Victor Barbosa waved back to Scott from the corner of his screen. A contingent from the EUS One in Brazil, Victor was broad shouldered and frog-like, with a mouth full of tiny, even teeth. In his former life, he had been a local politician—independently wealthy, without a family, and touting a liberal platform that kept him aligned with the left. His transition to leader of the EUS One and Elektos Board member was seamless: from one area of power to another. He relished his role and it was evident in his eagerness.

Victor spoke first.

“If I may, Mr. Truman, begin with a request. My people here are restless,” he said in English with only a hint of a Portuguese accent. “Explain to me, again, why we cannot arrange trips above ground?

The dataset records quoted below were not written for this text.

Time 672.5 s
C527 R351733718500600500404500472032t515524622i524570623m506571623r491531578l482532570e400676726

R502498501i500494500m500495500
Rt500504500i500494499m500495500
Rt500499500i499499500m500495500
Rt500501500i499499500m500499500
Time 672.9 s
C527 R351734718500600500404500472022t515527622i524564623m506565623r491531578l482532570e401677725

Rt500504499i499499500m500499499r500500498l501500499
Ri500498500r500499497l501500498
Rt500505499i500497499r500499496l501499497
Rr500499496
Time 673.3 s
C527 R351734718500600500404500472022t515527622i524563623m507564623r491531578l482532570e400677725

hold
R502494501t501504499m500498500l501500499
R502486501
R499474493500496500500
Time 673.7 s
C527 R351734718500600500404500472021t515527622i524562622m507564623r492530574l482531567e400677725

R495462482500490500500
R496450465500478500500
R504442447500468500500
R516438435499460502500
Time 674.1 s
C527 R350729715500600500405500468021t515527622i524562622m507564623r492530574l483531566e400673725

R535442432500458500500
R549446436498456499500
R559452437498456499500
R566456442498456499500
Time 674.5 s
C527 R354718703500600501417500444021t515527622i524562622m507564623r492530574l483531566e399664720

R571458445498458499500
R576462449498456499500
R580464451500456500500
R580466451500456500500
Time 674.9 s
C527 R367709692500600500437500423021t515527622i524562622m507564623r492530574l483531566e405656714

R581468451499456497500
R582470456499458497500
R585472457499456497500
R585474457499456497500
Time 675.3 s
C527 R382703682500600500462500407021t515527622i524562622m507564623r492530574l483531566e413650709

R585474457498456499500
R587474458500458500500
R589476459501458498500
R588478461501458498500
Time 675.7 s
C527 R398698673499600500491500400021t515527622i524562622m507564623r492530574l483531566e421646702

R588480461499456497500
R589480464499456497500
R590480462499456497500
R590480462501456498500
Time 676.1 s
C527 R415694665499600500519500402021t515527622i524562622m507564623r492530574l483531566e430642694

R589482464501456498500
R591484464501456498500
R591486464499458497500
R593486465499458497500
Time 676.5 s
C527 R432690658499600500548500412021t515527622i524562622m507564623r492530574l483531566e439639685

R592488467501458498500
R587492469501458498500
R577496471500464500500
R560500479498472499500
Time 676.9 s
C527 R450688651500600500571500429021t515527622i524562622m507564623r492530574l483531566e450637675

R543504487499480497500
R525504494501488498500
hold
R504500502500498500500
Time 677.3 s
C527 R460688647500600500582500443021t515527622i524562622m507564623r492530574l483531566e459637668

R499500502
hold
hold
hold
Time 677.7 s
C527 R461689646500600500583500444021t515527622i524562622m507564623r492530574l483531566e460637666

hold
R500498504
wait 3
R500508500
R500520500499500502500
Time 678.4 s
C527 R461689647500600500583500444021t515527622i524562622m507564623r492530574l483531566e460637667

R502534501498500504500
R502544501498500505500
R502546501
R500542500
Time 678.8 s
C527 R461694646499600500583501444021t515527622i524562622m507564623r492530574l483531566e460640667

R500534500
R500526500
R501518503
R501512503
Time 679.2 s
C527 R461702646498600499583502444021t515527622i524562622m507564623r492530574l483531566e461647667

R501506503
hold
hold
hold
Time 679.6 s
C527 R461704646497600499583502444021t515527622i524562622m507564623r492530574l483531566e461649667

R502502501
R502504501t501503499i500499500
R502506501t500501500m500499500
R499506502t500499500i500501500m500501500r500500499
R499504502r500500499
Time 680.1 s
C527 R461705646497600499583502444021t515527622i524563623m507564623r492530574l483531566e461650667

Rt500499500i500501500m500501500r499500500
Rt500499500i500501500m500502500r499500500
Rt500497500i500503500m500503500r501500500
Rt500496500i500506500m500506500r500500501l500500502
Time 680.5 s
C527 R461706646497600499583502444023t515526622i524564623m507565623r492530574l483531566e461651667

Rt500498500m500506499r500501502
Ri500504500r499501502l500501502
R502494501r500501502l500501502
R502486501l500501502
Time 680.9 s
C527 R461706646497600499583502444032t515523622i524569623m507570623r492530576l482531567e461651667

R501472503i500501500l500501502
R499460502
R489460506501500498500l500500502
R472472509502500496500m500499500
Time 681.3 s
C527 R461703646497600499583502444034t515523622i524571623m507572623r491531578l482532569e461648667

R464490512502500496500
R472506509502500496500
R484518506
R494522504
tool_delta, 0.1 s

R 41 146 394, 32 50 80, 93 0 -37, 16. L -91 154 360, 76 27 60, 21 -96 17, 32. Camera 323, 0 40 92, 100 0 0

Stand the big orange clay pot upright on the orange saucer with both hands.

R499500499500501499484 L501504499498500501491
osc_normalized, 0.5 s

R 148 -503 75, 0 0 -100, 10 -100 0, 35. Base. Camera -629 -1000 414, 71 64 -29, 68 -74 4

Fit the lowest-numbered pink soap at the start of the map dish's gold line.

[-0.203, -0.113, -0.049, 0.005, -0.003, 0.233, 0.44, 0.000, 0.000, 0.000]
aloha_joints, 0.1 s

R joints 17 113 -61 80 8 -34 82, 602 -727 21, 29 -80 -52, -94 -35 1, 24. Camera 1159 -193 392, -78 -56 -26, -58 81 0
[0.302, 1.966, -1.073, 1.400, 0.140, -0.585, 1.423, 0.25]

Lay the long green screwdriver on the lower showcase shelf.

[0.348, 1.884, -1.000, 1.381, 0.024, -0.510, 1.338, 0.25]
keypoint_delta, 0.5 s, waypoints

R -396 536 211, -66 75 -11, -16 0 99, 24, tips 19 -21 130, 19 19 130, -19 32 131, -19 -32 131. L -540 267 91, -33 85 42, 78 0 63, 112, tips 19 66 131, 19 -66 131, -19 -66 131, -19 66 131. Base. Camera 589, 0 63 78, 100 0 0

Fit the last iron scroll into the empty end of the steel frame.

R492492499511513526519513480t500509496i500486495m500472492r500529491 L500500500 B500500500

I see no harm in allowing—”

“We discussed this last time,” another voice interrupted. Scott’s eyes moved to the center of his screen where Roman, from the Australian EUS, lifted his finger and launched at Victor. “If your System jeopardizes the safety of all the Systems—”

“That is ridiculous,” Victor said, raising his voice. “We confirmed a lack of life. There are not people barging...” he looked to the side for confirmation that he had used the right word and then nodded, “yes, barging, down our doors. It has been long enough. Let my people breathe.”

“Are your filtering and air purifications systems unsatisfactory?” Claude asked.

Blair scribbled on her notepad. Huck looked at her with a sidelong stare, but either she didn’t notice or didn’t care.